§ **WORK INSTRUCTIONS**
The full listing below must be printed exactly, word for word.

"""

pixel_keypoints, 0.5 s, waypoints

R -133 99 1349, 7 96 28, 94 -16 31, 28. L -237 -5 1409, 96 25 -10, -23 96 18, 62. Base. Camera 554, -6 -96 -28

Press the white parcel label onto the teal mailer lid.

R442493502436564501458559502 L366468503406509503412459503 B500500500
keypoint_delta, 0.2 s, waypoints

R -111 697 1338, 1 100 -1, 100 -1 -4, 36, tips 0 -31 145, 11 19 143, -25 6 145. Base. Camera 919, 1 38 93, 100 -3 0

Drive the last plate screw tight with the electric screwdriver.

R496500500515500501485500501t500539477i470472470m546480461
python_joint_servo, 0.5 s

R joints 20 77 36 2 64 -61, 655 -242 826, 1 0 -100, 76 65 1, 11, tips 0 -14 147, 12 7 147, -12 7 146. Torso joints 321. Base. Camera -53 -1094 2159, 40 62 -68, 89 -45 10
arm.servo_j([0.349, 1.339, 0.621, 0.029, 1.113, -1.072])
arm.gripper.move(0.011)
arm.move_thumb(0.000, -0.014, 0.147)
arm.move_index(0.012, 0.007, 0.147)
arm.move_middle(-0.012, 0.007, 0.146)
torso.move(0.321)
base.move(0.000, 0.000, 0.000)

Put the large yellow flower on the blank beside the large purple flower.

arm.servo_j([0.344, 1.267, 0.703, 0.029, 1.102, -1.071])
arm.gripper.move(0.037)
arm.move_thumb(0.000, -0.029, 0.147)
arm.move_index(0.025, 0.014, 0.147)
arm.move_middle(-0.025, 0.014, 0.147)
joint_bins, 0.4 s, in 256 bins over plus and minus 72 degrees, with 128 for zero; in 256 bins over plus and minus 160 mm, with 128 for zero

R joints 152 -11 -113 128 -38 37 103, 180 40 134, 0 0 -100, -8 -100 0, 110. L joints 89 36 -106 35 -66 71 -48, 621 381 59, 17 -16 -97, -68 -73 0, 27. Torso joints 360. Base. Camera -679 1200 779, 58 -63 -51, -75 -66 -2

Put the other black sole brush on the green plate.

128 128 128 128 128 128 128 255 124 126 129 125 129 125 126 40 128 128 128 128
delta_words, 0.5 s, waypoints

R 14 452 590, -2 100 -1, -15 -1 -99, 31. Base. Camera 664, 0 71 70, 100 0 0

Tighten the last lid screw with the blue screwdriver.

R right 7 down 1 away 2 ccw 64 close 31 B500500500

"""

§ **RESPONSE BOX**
pixel_keypoints, 0.5 s, waypoints

R -133 99 1349, 7 96 28, 94 -16 31, 28. L -237 -5 1409, 96 25 -10, -23 96 18, 62. Base. Camera 554, -6 -96 -28

Press the white parcel label onto the teal mailer lid.

R442493502436564501458559502 L366468503406509503412459503 B500500500
keypoint_delta, 0.2 s, waypoints

R -111 697 1338, 1 100 -1, 100 -1 -4, 36, tips 0 -31 145, 11 19 143, -25 6 145. Base. Camera 919, 1 38 93, 100 -3 0

Drive the last plate screw tight with the electric screwdriver.

R496500500515500501485500501t500539477i470472470m546480461
python_joint_servo, 0.5 s

R joints 20 77 36 2 64 -61, 655 -242 826, 1 0 -100, 76 65 1, 11, tips 0 -14 147, 12 7 147, -12 7 146. Torso joints 321. Base. Camera -53 -1094 2159, 40 62 -68, 89 -45 10
arm.servo_j([0.349, 1.339, 0.621, 0.029, 1.113, -1.072])
arm.gripper.move(0.011)
arm.move_thumb(0.000, -0.014, 0.147)
arm.move_index(0.012, 0.007, 0.147)
arm.move_middle(-0.012, 0.007, 0.146)
torso.move(0.321)
base.move(0.000, 0.000, 0.000)

Put the large yellow flower on the blank beside the large purple flower.

arm.servo_j([0.344, 1.267, 0.703, 0.029, 1.102, -1.071])
arm.gripper.move(0.037)
arm.move_thumb(0.000, -0.029, 0.147)
arm.move_index(0.025, 0.014, 0.147)
arm.move_middle(-0.025, 0.014, 0.147)
joint_bins, 0.4 s, in 256 bins over plus and minus 72 degrees, with 128 for zero; in 256 bins over plus and minus 160 mm, with 128 for zero

R joints 152 -11 -113 128 -38 37 103, 180 40 134, 0 0 -100, -8 -100 0, 110. L joints 89 36 -106 35 -66 71 -48, 621 381 59, 17 -16 -97, -68 -73 0, 27. Torso joints 360. Base. Camera -679 1200 779, 58 -63 -51, -75 -66 -2

Put the other black sole brush on the green plate.

128 128 128 128 128 128 128 255 124 126 129 125 129 125 126 40 128 128 128 128
delta_words, 0.5 s, waypoints

R 14 452 590, -2 100 -1, -15 -1 -99, 31. Base. Camera 664, 0 71 70, 100 0 0

Tighten the last lid screw with the blue screwdriver.

R right 7 down 1 away 2 ccw 64 close 31 B500500500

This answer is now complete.